We also implement an equivalent Bayesian hierarchical model with log-normal distribution and proper non-informative priors for comparison.

The adjustment variables are: profit status (profit vs non-profit), scale (small, medium, large) and operational self sufficiency. Rural banks and other non-banking financial institutions have distinct sources of funding and strategies of investing from non-profit organizations. Organizations of different scales have different channels to raise capital and distribute loans. Operational self sufficiency (OSS) calculated as financial revenue/(financial expense+impairment loss+operating expense) is an overall measure of financial health.

#### A Sidenote on Variable Selection

Given a dataset with 80 variables, one may be tempted to throw in all of them. However, this approach has a few serious problems.

First, many of the variables are taken from financial statements, which have a direct relationship with gross loan portfolio. To see why we shouldn’t include them, let’s do a thought experiment. Suppose you want to test whether obesity (measured by BMI) differs between New York and Los Angeles. You would build a regression model with indicator variables for New York and Los Angeles and maybe other variables such as height or race. However, once you include weight in your model, other variables are almost guaranteed to have no effect.

Secondly, what we really want to adjust for are confounding variables. Mathematically speaking, in regression analysis, we model the conditional distribution of the response given predictor of interest. Confounding variables are defined to be correlated with both the repsonse and predictor of interest. Many variables can affect gross loan portfolio but do they also differ across regions? Probably not.

Lastly, many of the variables are correlated. When variables are correlated, they will produce unstable estimates and inflate the variance, which means wider confidence intervals. In a nutshell, the calculation behind linear regression is inverting a matrix. When the variables are highly correlated, the matrix will be close to singular so the numerical computation is unstable. Also, the inverted matrix that makes up the estimated variance-covariance will have large eigenvalues.

Though our model may seem simple, it fits the data sufficiently well without losing interpretability and generalizability.

#### Results

We examine the random effects with likelihood ratio tests and check model assumptions with residual diagnostic plots. The random effects are statistically significant and the linearity and Gaussianity assumptions are met. However, there appears to be strong residual autocorrelation that does not exhibit AR(1) pattern and imposing more complicated covariance structure is not suitable for such short time series. For more accurate inferences, we use the Huber-White robust variance estimator.

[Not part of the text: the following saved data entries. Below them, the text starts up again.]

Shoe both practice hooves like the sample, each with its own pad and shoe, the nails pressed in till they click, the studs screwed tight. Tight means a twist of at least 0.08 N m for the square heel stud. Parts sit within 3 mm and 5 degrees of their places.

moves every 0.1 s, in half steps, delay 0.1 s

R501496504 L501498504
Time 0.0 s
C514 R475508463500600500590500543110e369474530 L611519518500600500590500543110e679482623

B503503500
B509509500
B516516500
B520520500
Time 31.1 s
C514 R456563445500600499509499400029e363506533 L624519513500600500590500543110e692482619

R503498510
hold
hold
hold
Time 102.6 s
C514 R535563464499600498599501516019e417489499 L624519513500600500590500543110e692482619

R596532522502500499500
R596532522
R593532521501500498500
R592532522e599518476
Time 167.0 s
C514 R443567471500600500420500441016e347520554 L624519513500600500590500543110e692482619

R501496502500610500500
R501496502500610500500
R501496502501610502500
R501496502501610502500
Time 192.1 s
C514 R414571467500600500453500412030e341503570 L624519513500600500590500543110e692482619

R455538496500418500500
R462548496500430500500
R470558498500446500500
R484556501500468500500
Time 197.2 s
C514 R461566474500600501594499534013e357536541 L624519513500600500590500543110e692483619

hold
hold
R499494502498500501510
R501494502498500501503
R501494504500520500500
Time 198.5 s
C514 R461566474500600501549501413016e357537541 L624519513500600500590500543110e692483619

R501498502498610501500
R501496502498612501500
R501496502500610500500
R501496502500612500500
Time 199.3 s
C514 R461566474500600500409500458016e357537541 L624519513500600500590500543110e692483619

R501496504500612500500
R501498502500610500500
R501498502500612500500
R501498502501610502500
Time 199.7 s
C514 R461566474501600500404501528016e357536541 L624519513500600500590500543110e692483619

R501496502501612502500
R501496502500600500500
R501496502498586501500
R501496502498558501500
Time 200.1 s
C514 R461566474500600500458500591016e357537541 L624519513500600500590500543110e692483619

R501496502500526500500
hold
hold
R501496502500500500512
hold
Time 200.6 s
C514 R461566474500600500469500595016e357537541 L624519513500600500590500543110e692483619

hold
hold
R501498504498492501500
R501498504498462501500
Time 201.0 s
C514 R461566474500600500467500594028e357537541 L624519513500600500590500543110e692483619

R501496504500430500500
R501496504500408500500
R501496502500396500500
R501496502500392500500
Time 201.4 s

Below are simultaneous 95% confidence intervals of exponentiated estimated coefficients that translate to median annual gross portfolio growth for large non-profit MFI’s with median self-sufficiency in different regions:

Africa (1.162, 1.173)

East Asia and the Pacific (1.185, 1.202)

Eastern Europe and Central Asia (1.129, 1.135)

Latin America and the Caribbean (1.065, 1.103)

Middle East and North Africa (1.048, 1.092)

South Asia (1.098, 1.102).

Our results are both statistically and practically significant. The fastest growing region, East Asia and the Pacific, saw nearly 20% median annual growth rate, or nearly 300% median growth from 2008 to 2014. In nearby South Asia, the median annual growth rate was almost 10% lower and the median growth during the same period was merely 180%. We believe a more in-depth study would be hugely beneficial for investors, policy makers, and more importantly, the people in need of microfinance.